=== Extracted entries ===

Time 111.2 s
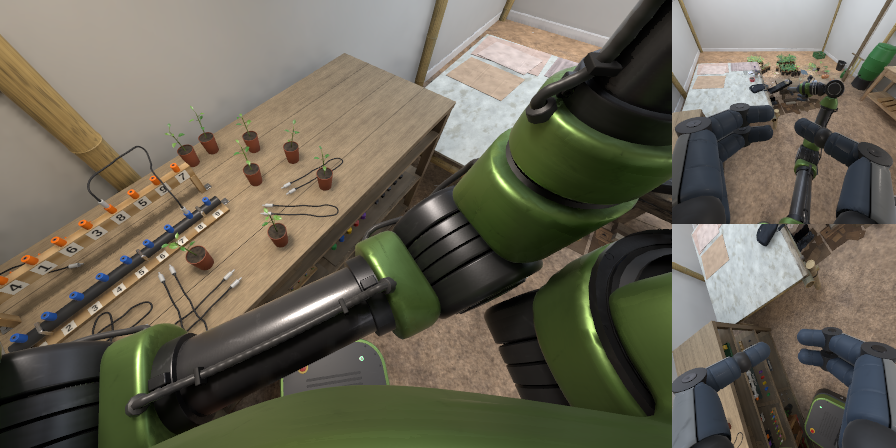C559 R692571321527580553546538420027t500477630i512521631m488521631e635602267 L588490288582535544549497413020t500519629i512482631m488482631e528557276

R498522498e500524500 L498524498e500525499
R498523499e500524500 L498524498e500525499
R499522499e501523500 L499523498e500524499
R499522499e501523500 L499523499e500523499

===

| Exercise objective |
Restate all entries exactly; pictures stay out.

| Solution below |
Time 111.2 s
C559 R692571321527580553546538420027t500477630i512521631m488521631e635602267 L588490288582535544549497413020t500519629i512482631m488482631e528557276

R498522498e500524500 L498524498e500525499
R498523499e500524500 L498524498e500525499
R499522499e501523500 L499523498e500524499
R499522499e501523500 L499523499e500523499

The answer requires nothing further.